Der Ex-Grüne Efgani Dönmez, der bei der Nationalratswahl für die Liste Kurz der ÖVP antritt, hatte der SPÖ zuvor vorgeworfen, bei der Prüfung der Finanzen islamischer Einrichtungen säumig zu sein. Die Volkspartei forderte deshalb eine schärfere Überwachung des entsprechenden Islamgesetzes durch die zuständige Staatssekretärin im Kanzleramt Muna Duzdar (SPÖ).

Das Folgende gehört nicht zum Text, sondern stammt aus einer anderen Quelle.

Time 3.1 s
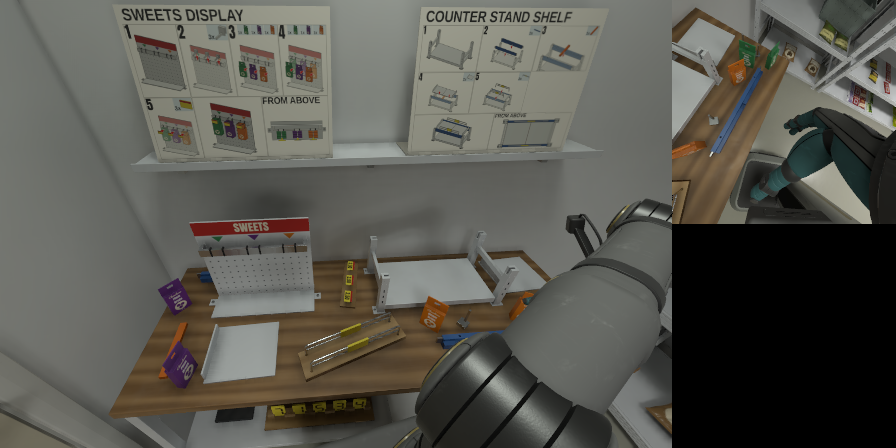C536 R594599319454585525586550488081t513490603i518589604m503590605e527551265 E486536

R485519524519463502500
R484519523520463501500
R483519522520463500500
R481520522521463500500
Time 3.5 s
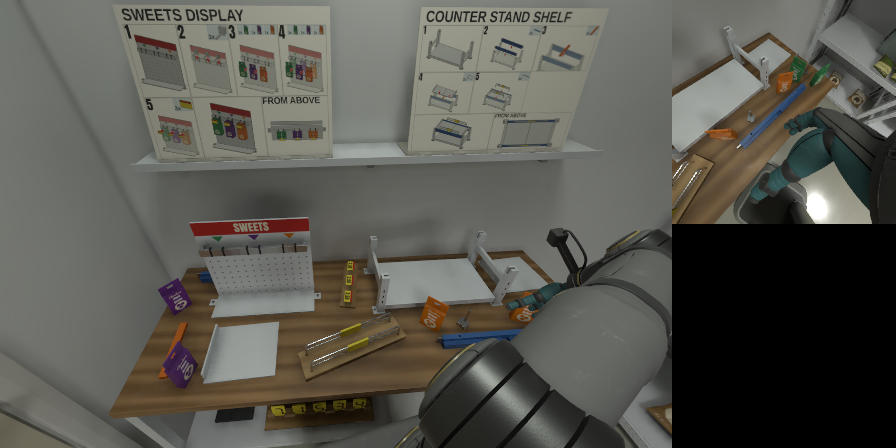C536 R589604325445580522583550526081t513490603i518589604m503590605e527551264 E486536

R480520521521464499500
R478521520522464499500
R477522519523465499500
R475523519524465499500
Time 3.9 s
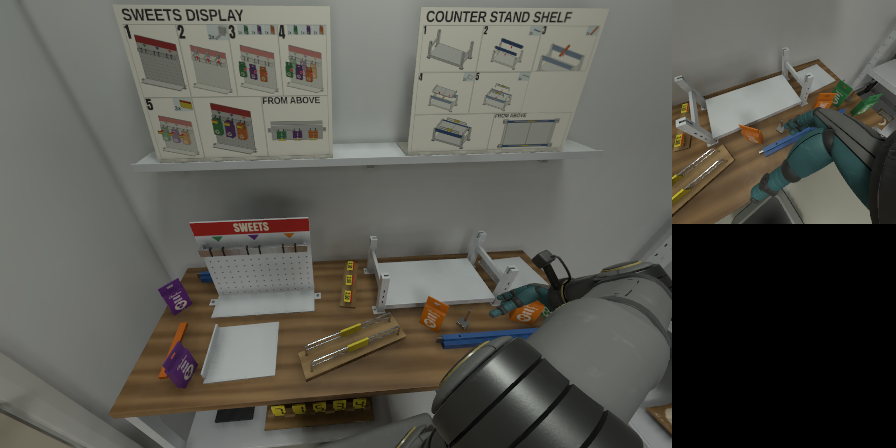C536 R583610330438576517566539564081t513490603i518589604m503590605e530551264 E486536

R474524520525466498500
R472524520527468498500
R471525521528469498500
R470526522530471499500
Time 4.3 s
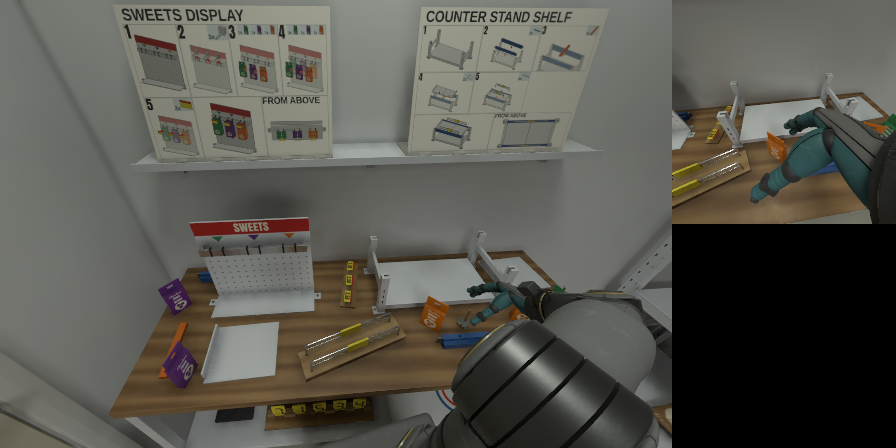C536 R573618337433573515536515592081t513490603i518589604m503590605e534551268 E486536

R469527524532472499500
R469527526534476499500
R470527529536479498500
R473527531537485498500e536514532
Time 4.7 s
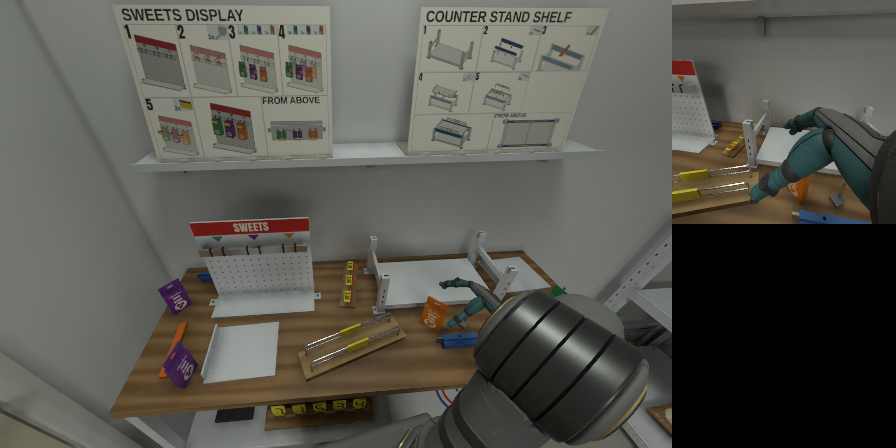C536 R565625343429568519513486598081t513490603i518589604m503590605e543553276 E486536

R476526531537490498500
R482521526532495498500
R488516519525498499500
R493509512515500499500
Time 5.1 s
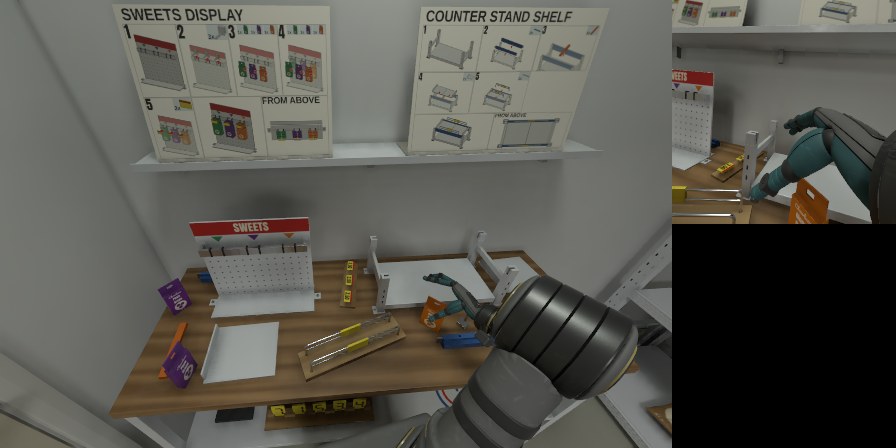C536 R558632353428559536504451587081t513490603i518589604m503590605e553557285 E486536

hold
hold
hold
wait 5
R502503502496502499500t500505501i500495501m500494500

Duzdar wiederum hatte Anfang des Jahres eine Prüfung des türkisch-islamischen Vereins Atib angekündigt und wies die aktuelle Kritik des Innenministeriums mit dem Hinweis zurück, dass diese Prüfung laufe und noch keine Ergebnisse vorlägen: „Wir kümmern uns um unseren Bereich.“

Konsequenzen drohen

Sollte die noch ausstehende Prüfung durch das Kanzleramt den Verdacht einer Auslandsfinanzierung von Moscheevereinen belegen, werde man in letzter Konsequenz auch Auflösungen vornehmen, kündigte Innenminister Sobotka unmissverständlich an.